Monday, September 16th, 2019 at 6:30 am, my mother joined her husband of 66 years in heaven. She passed peacefully yet sudden, iam lost. I spent lots of time with mom, but the last 2 years it was everyday. Now I have a big void in my life. I feel like a orphan. Sadness is hard and I love you mom.
Now she’s had a seizure and she was in hospital 6 days! Got a blood infection and heart rate over 100. Bake at nursing home and fighting. Not sure how much more she can take, we have a dnr and they just do what is required and keep her comfortable but she fights she is not ready to join dad😢 man I love this woman.
So I joined word press almost 2 yrs ago and wrote the first post. Just notice it never got posted. So much has happened.
While I was in hospital mom was flown out of time to see another Kaiser dr. They couldn’t bring her back from the stroke. 85% of her left side gone. My dad was alone in home now and my sister or brother wouldn’t help. They lived out of town and expected us to help. I have titanium from neck to pelvis, husband has Parkinson’s but we changed our life October 17, 2017. Found a nursing home close to my dad. So he could visit her when he was clear minded. He believed she had left him, and they were married 66 years. Court cases, Aps involved and family kept us from helping my dad, and he passed away June 2018, without his wife or family except a daughter who kept him from his family. They had no money, it was all about power😭. Sad
Today mom is visited everyday for at least 3-4 hours per day from me! I do her laundry, teach her to do things again. She is lifted by nurses and put I wheel chair twice a day. She dinner in dining room, made friends, plays bingo.

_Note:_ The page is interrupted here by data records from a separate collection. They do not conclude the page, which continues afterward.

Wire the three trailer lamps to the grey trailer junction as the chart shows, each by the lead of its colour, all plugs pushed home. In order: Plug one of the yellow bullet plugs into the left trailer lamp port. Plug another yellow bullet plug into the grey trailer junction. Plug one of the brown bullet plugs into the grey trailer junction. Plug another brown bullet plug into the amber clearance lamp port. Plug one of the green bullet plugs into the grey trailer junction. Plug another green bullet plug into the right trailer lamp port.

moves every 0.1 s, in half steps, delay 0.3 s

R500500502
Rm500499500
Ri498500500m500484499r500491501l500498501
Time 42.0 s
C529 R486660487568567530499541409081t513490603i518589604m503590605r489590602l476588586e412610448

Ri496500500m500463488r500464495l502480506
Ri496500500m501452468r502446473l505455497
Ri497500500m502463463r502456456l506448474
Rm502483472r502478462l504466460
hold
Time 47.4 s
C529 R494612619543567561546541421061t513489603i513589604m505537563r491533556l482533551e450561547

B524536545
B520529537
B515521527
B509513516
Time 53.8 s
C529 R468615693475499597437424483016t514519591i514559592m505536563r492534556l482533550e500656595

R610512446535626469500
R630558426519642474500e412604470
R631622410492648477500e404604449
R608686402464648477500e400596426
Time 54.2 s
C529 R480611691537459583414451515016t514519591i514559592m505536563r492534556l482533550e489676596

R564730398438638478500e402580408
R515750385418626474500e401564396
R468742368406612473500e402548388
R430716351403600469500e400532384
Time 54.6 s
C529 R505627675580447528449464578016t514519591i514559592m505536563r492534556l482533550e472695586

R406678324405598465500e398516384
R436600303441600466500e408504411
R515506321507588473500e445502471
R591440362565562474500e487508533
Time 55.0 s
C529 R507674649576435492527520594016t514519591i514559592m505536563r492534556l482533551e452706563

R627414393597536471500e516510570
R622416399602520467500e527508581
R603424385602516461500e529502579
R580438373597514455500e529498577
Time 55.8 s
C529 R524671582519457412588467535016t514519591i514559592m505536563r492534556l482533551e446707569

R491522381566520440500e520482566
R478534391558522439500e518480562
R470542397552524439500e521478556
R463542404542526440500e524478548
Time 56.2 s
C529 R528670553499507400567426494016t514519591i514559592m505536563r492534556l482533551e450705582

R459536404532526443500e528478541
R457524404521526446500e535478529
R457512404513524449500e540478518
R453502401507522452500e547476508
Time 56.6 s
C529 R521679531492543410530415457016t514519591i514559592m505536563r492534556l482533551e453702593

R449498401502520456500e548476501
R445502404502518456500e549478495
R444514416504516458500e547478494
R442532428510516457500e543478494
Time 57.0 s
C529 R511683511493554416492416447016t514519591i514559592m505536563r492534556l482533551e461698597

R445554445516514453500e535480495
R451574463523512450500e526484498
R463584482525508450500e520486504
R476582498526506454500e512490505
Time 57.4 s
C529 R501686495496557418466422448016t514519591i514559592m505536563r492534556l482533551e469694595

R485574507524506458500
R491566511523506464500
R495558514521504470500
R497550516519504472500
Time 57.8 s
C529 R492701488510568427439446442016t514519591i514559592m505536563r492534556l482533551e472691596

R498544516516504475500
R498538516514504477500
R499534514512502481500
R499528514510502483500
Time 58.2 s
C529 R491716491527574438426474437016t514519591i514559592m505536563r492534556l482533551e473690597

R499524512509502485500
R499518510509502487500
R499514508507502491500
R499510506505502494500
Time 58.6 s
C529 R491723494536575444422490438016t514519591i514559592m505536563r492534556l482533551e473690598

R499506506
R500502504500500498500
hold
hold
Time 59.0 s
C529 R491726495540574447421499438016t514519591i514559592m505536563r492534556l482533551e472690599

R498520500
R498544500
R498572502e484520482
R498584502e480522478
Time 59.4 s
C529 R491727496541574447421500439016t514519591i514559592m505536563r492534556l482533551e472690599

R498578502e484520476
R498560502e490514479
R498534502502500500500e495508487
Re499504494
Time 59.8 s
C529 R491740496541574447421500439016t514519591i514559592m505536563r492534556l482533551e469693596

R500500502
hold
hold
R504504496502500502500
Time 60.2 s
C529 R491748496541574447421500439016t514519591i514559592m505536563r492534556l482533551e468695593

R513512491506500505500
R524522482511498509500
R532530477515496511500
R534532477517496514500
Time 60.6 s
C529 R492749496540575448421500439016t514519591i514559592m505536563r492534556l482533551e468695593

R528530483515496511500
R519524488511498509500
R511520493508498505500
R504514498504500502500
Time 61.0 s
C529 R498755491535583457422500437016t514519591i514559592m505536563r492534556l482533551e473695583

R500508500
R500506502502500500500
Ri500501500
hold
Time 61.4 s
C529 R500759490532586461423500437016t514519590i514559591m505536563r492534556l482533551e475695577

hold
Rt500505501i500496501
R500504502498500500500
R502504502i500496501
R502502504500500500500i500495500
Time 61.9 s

She’s had 2 more strokes since 2017. Last week she had a seizure that kept her in hospital for a week. She got a blood infection but now is back I her room at nursing home. Her birthday was this last Friday 86 years old. I spent 8hrs a day with her while In hospital as the doctor thought she would join my dad. Her other 2 children came to hospital and spent 30 mins with her and went home.
Today she was up eating in dining room, and I. Exhausted 😩. Hopefully she will be getting back to where she was at.
More soon, and I’ll tell about how my husband with Parkinson’s and failing heart problems are doing. Thank you for letting me tell my story
This day I was about to have to disc operated on at Fresno Surgery center. Mom mother, who could barely walk without a walker, took care of my dad of 85 years old. He had COPD, dementia, heart issues, and spent most his days in bed. she made him eat and take his daily medicines. But that was their life, a marriage of 66 years. Mom and me tried to spend a few days a week going to the gym, and walking in the water. It helped with her horrible arthritis knees, and back and hips. My dad stayed home. Mom mother always paid all the bills as dad never finish school. (third grade) barely reading or writing.
Gregg, my husband, was taking me to surgery. I didn’t want mom to sit there worrying, so I had our house cleaner go there early and stay and clean while I had surgery. While I was in preop, My son stopped by to check on her, she was having lunch while Adriana Cleaned. Fred my son left to run errands, and mom began to choke. Addie saw it and tried to help. Mom was having a stroke.
Dad got up and walked by them. saying she always does this. then he went back to bed. mom tightly wrapped her arms around Adriana showing her the phone. Mom had 911 programed to call Fred her grandson. and he was driving. she tried calling the neighbor’s, all were home but thought mom wanted company and they were all busy. so did answer. finally she reached my sister Dorothy who lives out of town. she called the neighbors and told them to help. No one called 911.
Fred arrived and picked mom up and took her in his car. they arrived at Kaiser.
This story goes on for a long time. I will continue, but how many of you have been in a situation like this, what happened and how many different things did not happen!
all strokes are different.
My husband got the call. he cried. emotions were over the top. I wanted to leave the hospital. and my doctor told me there was nothing I could do right now. and she would need me soon, so in surgery I went. Gregg went to hospital where my mother was, and sons.
My husband has Parkinson’s, and it was not in a good place when all this happened. He just started regulating his sediment’s and as all Parkinson patients know it is now easy. His emotions were horrible, yet he helped in a million ways.
so before I continue, Lets see how well I learn to blog, so I can tell my story, and hopefully get advise from many of you out there, or I can help you.